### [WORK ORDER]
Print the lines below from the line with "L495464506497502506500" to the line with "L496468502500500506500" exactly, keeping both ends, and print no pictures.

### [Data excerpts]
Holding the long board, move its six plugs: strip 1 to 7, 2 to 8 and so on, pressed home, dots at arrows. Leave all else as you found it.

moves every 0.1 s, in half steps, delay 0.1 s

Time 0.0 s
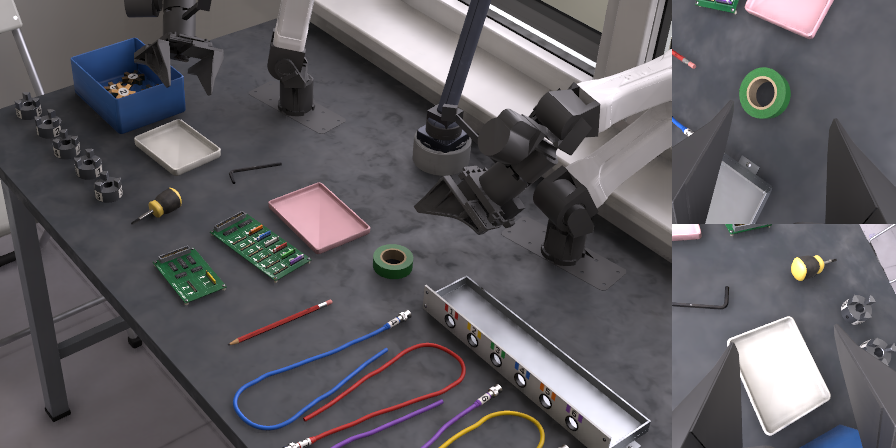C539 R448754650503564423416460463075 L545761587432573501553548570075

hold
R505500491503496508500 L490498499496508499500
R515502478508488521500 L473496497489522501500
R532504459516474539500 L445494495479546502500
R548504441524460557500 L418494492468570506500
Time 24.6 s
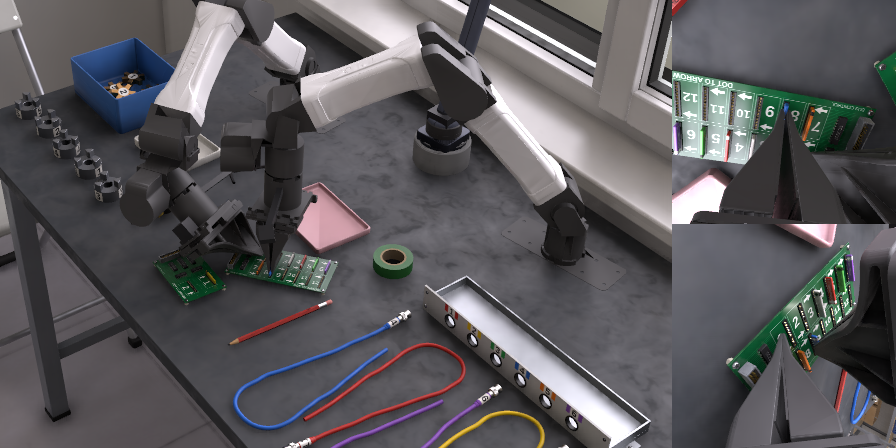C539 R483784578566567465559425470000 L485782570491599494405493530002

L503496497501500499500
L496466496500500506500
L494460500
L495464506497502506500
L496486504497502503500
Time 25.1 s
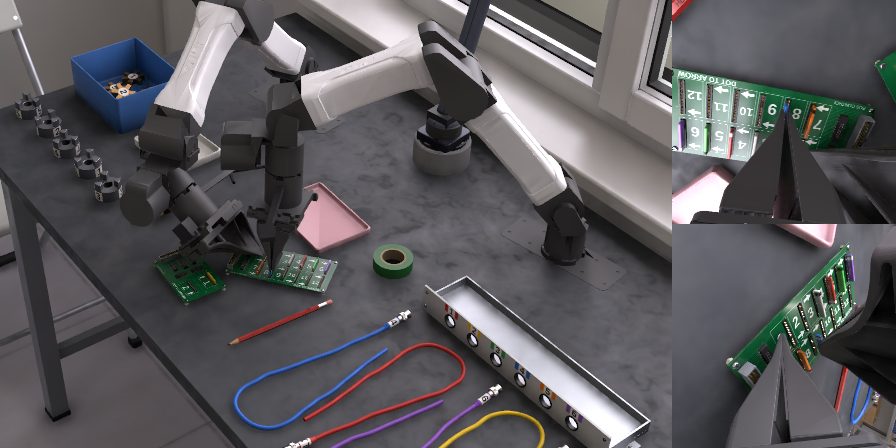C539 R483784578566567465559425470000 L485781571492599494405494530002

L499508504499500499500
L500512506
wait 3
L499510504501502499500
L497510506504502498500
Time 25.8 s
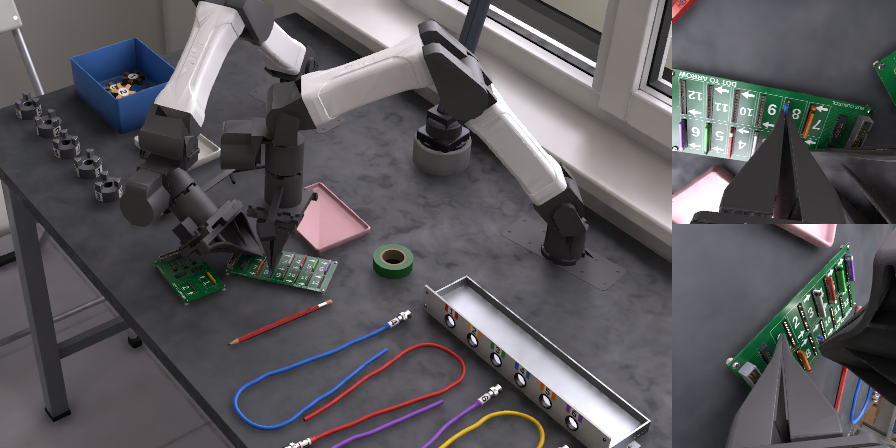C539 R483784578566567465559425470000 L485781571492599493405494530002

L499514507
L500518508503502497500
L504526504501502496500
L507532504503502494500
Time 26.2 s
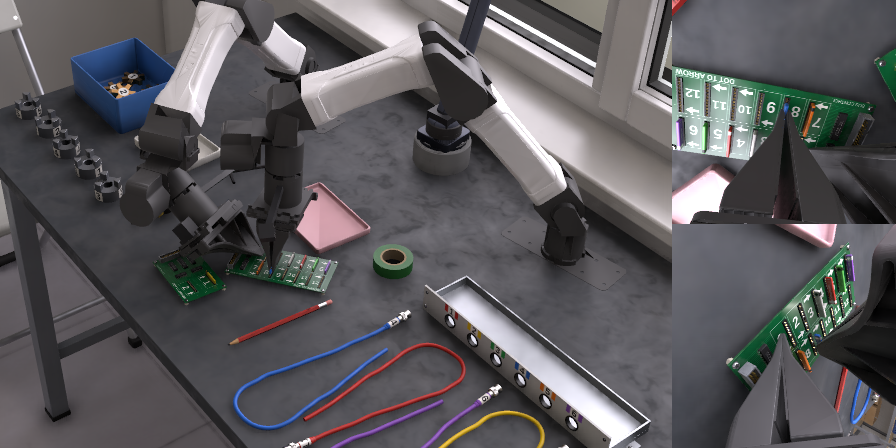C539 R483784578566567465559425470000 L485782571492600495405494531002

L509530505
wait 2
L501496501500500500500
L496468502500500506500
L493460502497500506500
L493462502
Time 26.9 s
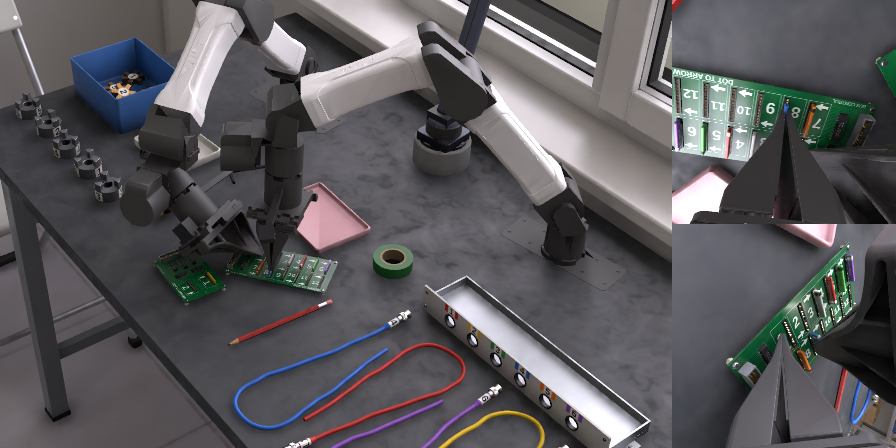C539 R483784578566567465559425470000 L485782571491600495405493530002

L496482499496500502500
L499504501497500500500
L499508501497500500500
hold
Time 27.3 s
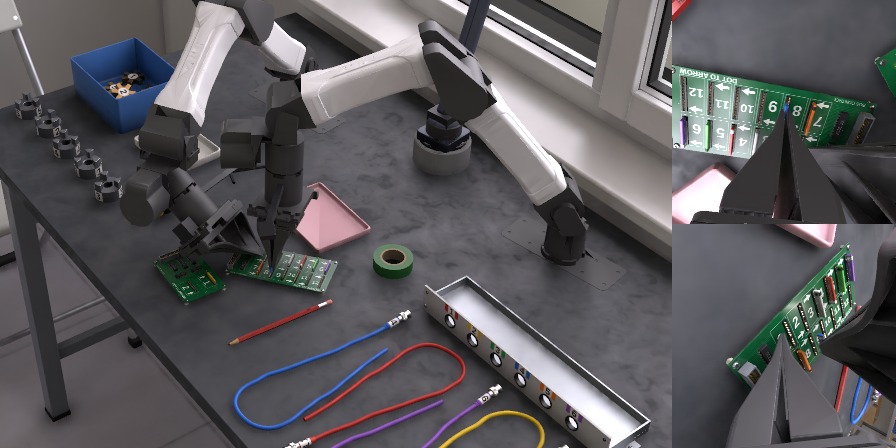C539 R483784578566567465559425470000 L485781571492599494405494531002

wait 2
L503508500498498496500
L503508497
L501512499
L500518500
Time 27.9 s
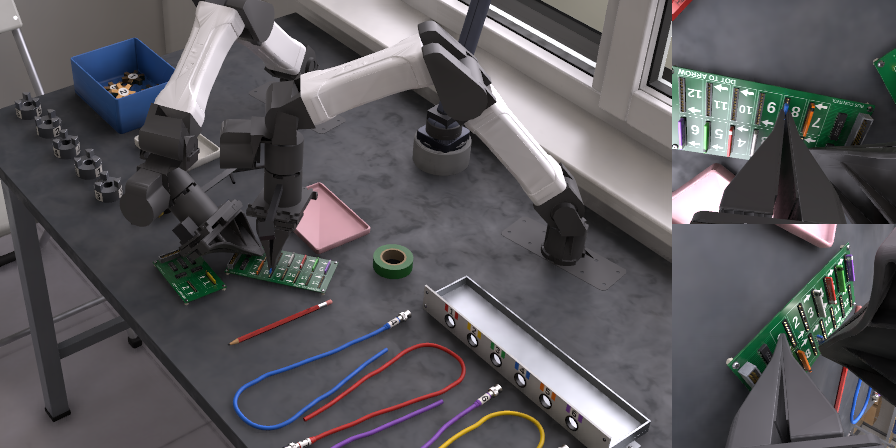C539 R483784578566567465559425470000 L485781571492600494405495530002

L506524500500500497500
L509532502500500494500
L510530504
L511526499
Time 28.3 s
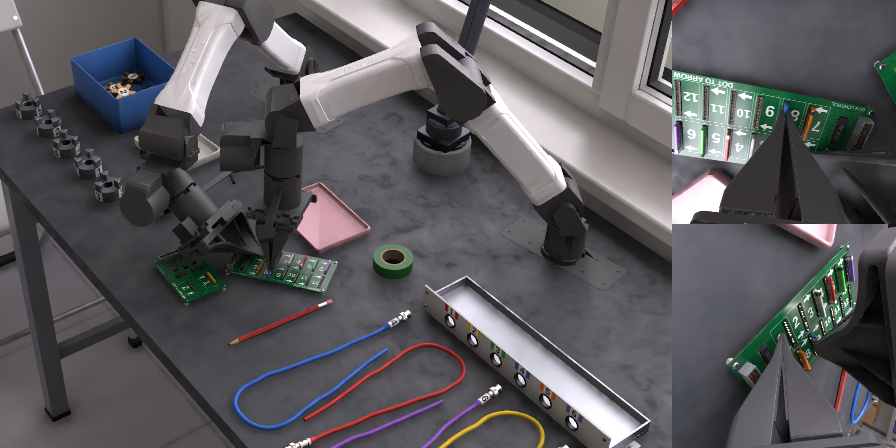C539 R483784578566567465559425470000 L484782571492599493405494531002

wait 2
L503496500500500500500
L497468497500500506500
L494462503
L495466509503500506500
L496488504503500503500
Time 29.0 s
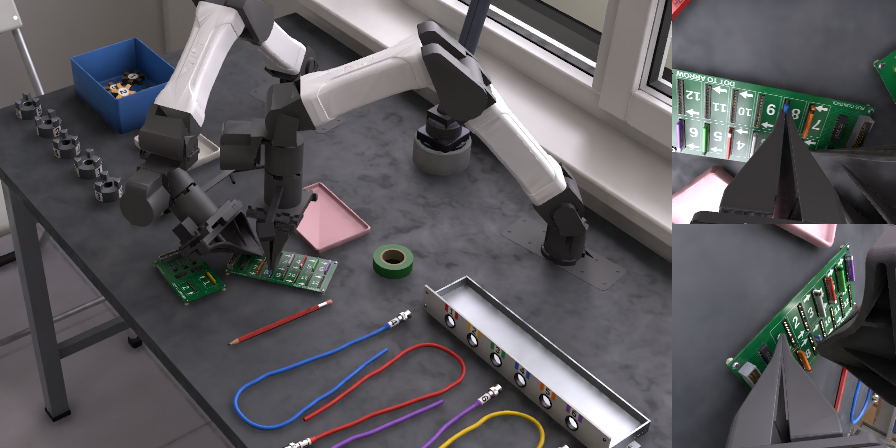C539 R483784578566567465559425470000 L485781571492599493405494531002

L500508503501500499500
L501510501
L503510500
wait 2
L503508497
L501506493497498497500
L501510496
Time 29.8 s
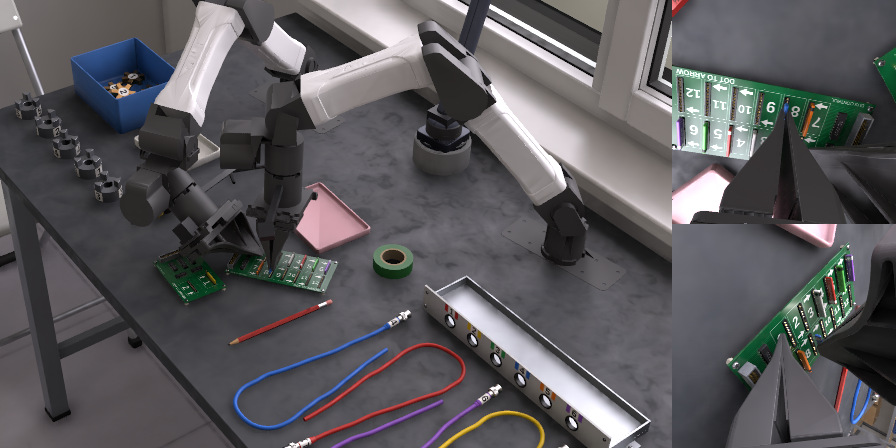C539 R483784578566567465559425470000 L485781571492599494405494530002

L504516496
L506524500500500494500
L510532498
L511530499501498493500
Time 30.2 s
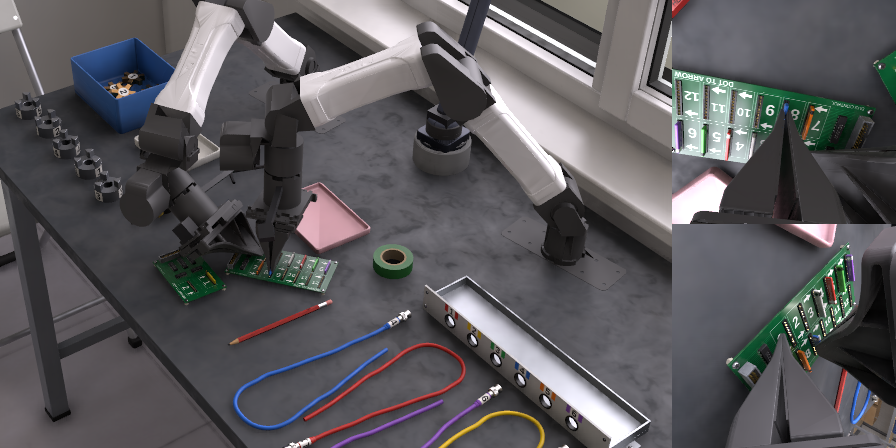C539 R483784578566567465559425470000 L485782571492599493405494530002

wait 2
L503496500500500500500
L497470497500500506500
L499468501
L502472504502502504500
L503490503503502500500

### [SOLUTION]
L495464506497502506500
L496486504497502503500
Time 25.1 s
C539 R483784578566567465559425470000 L485781571492599494405494530002

L499508504499500499500
L500512506
wait 3
L499510504501502499500
L497510506504502498500
Time 25.8 s
C539 R483784578566567465559425470000 L485781571492599493405494530002

L499514507
L500518508503502497500
L504526504501502496500
L507532504503502494500
Time 26.2 s
C539 R483784578566567465559425470000 L485782571492600495405494531002

L509530505
wait 2
L501496501500500500500
L496468502500500506500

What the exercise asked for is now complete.